Addition and subtraction of functions
For two functions, \((D_f, R, f)\) and \((D_g, R, g),\) or simply \(f\) and \(g,\) we can define the sum of \(f\) and \(g\) if there is a addition operation \(+_{R}\) defined on \(R\) and \(R\) is closed under this operation. That is:
- for every \(x\) and \(y\) in \(R,\) \(x +_R y\) is also in \(R.\)
The sum of \(f\) and \(g\) will be a function with Domain set \(D = D_f \cap D_g = \{x \vert x \in D_f \text{ and } x \in D_g\},\) Range set \(R\) and rule given by \((f+g)(x) = f(x) + g(x).\)

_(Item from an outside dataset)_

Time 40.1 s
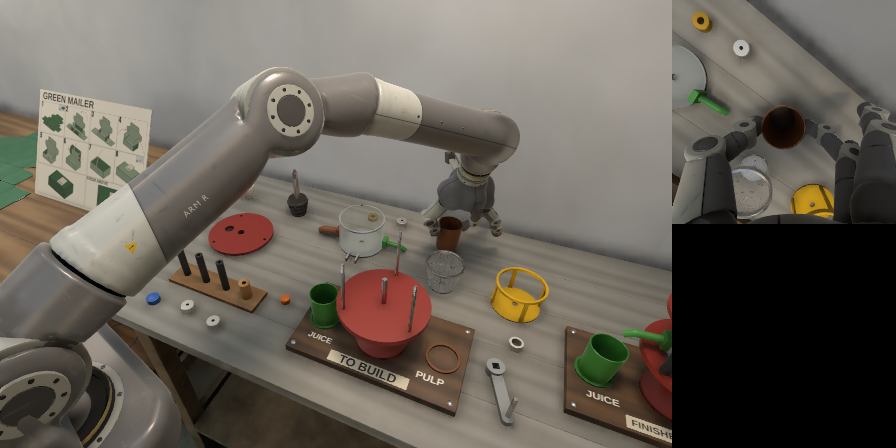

In the past, you may have worked with integer valued functions defined on the Integers, \(\mathbb{Z}.\) For instance, the functions \(f\) and \(g\) both from \(\mathbb{Z}\) to \(\mathbb{Z}\) with the rules \(f(x) = x^2\) and \(g(x) = 2.\) The integers are closed under (real) addition, meaning that the sum of two integers is again an integer. Thus, the sum of \(f\) and \(g\) can be defined. The new rule for \(f+g\) will have as the Domain set \(\mathbb{Z} \cap \mathbb{Z} = \mathbb{Z}\) and Range set \(\mathbb{Z}.\) When finding the image of an integer \(x\) under \(f+g,\) the rule assigns the element \((f+g)(x) = f(x) + g(x) = x^2 + 2.\) The graph of \((f+g)\) is the collection (set) of discrete points \(G = \{(x, x^2 + 2) \vert x \in \mathbb{Z}\}.\) Notice that \(+\) is integer addition, and both \(f(x)\) and \(g(x)\) are integers.

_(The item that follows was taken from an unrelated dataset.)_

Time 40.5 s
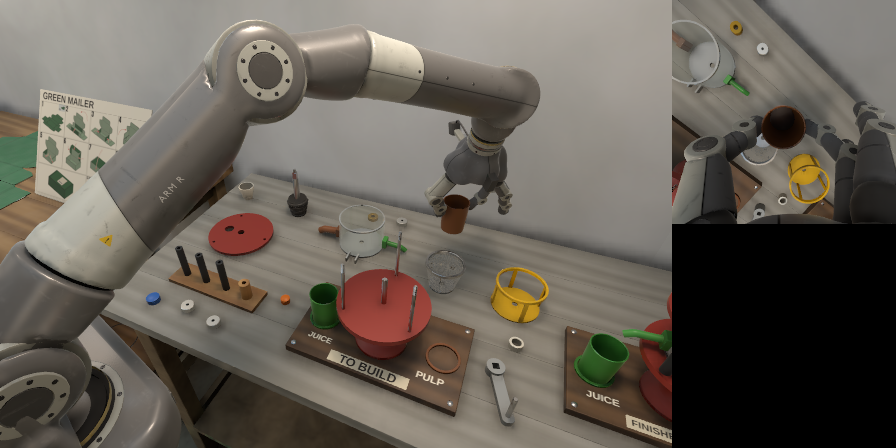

Consider the subset of the positive integers \(\{0, 1, 2, 3, 4, 5\}.\) Real addition (or even integer addition) does not meet the requirement. A counter-example that proves this set is not closed under additions is the pair of elements \(1\) and \(5\) in the set. Since the sum is \(1 + 5 = 6\) is not in the set, the set is not closed under real addition. However, we can use addition mod 6.
For two elements in \(\{0, 1, 2, 3, 4, 5\}\), \(x\) and \(y\), we say that \(x + y\) is the remainder in \(R\) when \(x + y\) using real addition is divided by \(6.\) In this way \(1 + 5\) is 0 since \(1 + 5 = 6\) in the set of real numbers and the remainder when 6 is divided by 6 is 0. What about \(2 + 5?\)

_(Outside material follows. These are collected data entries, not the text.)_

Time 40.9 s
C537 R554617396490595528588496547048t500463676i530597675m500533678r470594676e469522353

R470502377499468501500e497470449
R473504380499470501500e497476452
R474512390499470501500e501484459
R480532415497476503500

In the reals, \(2 + 5 = 7\) and \(7 = 1*6 + 1.\) When 7 is divided by 6 in the Reals, the integer remainder is 1. Thus the operation we are giving to the Range set \(\{0, 1, 2, 3, 4, 5\}\) defines \(2 +_R 5 = 1.\) For all \(x\) and \(y\) in the set \(\{0, 1, 2, 3, 4, 5\}\) the sum of \(x\) and \(y\) is \(r,\) written \(x +_R y = r,\) where \(0 \leq r \leq 5.\) It follows that this set is closed under addition mod 6.
Example 1
Consider the functions \(f\) and \(g\) on the set \(D = \{0, 1, 2\}\) with range set \(\{0, 1, 2\}\) where addition on \(R\) is addition mod 3.
\(f(x) = \begin{cases}
0 & x = 0 \text{ or } x = 1\\
2 & x = 2\\
\end{cases}\)
and
\(g(x) = \begin{cases}
1 & x = 0 \text{ or } x = 1\\
0 & x = 2\\
\end{cases}\)
Then \((D, R, f+g)\) is in the set \(N\) of all functions from \(\{0, 1, 2\}\) to itself and \((f + g)(x) = f(x) +_{R} g(x) = \begin{cases} 1 & x = 0 \text{ or } x = 1\\ 2 & x = 2\\ \end{cases}\)
Since addition of two functions works, is there subtraction between two functions? With certain assumptions to simplify the definition, we can define the difference of two functions \((D, R, f)\) and \((D, R, g).\) It is required that the Range set have an addition operation defined on it as well as the truth of the following two statements:
-
There is an element \(z\) that acts as the additive identity in the Range set \(R\) so that for \(x\) in \(R,\) \(x + z = x.\)
-
For every \(x\) in \(R,\) there is a negative of \(-x\) so that \(x\) plus the negative of \(x\) is the additive identity, \(x + (-x) = z.\)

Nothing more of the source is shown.